Noel Hughes

Personal information
- Born: 6 April 1928 Zetland, Sydney, Australia
- Died: 24 January 2011 (aged 82) Peakhurst, Sydney, Australia
- Batting: Right-handed
- Bowling: Right-arm off-break

Career statistics
| Competition | First-class |
| Matches | 21 |
| Runs scored | 651 |
| Batting average | 25.03 |
| 100s/50s | 0/1 |
| Top score | 95 |
| Balls bowled | 642 |
| Wickets | 10 |
| Bowling average | 31.70 |
| 5 wickets in innings | 0 |
| 10 wickets in match | 0 |
| Best bowling | 4/19 |
| Catches/stumpings | 13/3 |
- Source: CricketArchive, 6 December 2022

= Noel Hughes =

Noel Keith Hughes (6 April 1928 – 24 January 2011) was an Australian-English first-class cricketer who played 21 games, all for Worcestershire, in the 1950s. He was born in Zetland, Sydney.

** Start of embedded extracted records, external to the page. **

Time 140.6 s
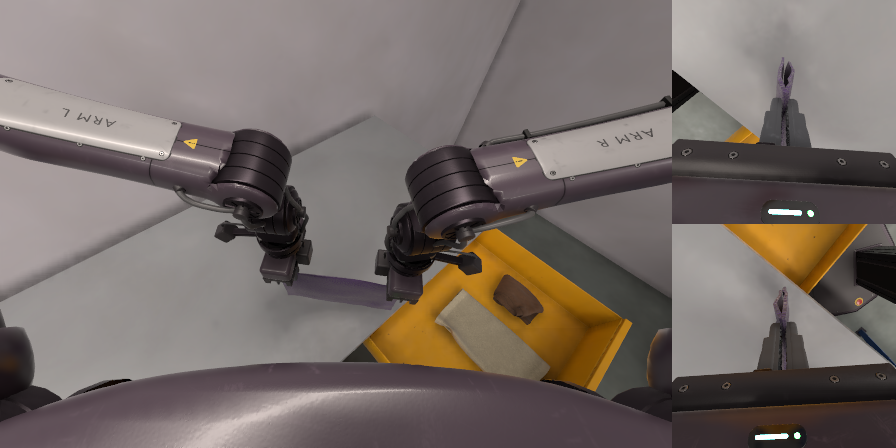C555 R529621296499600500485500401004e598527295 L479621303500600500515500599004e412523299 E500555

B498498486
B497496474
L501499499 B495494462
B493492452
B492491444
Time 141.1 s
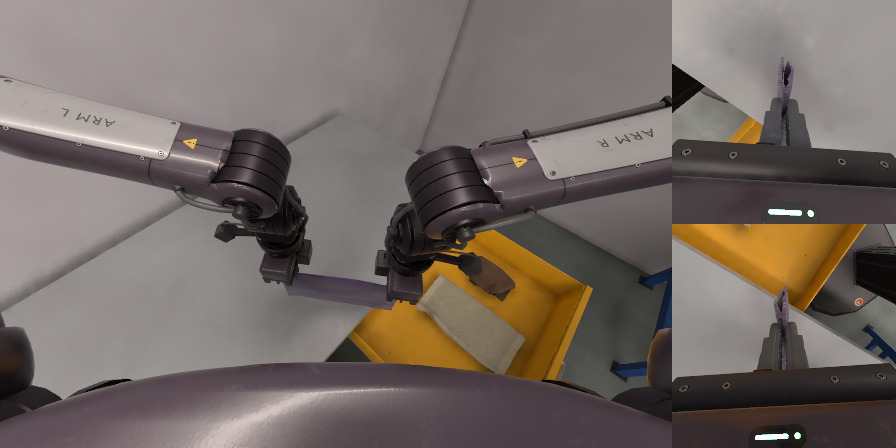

Hughes played minor cricket for New South Wales Colts, scoring 69 and 60 not out against Queensland Colts in 1951–52,
but his first-class debut came in May 1953 when he appeared for Worcestershire against Cambridge University at Fenner's. He played purely as a batsman, as the keeper's spot was taken by George Mills, making one of his two first-class appearances. Hughes made 1 and 15*.
His only other first-class outing that season came in June, when he played against Oxford University at Worcester. This time he was behind the stumps, and gained his first stumping when he accounted for Jonathan Fellows-Smith.

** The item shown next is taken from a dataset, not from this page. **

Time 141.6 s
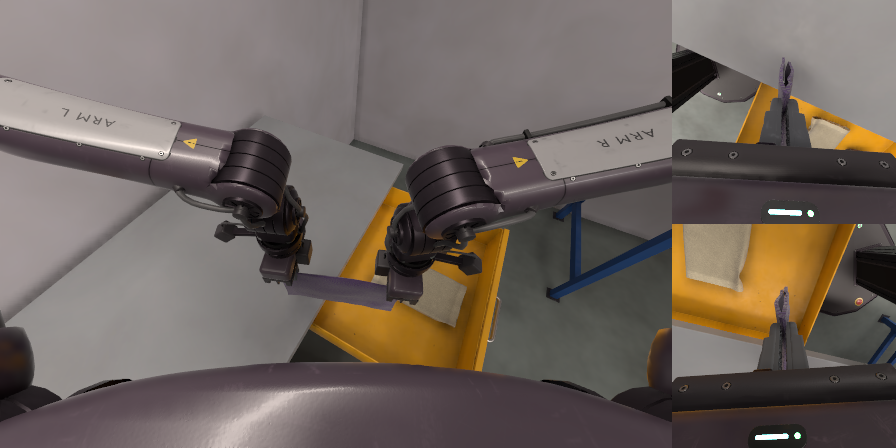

Hughes played 19 matches for the county in 1954, and had reasonable success. As well as taking 13 catches and making two stumpings, he hit 566 runs at an average of 23.58.
However, though he contributed a number of thirties and forties, he reached his half-century only once, when he scored 95 against Essex at Worcester.
He was designated as wicket-keeper in only four of the games he played in 1954, and when not occupied behind the stumps he sent down over 100 overs, claiming ten wickets with his off-spin.
He did not play first-class cricket after that season.

His son Graeme Hughes played for New South Wales for a few years in the 1970s, but found more success in rugby league.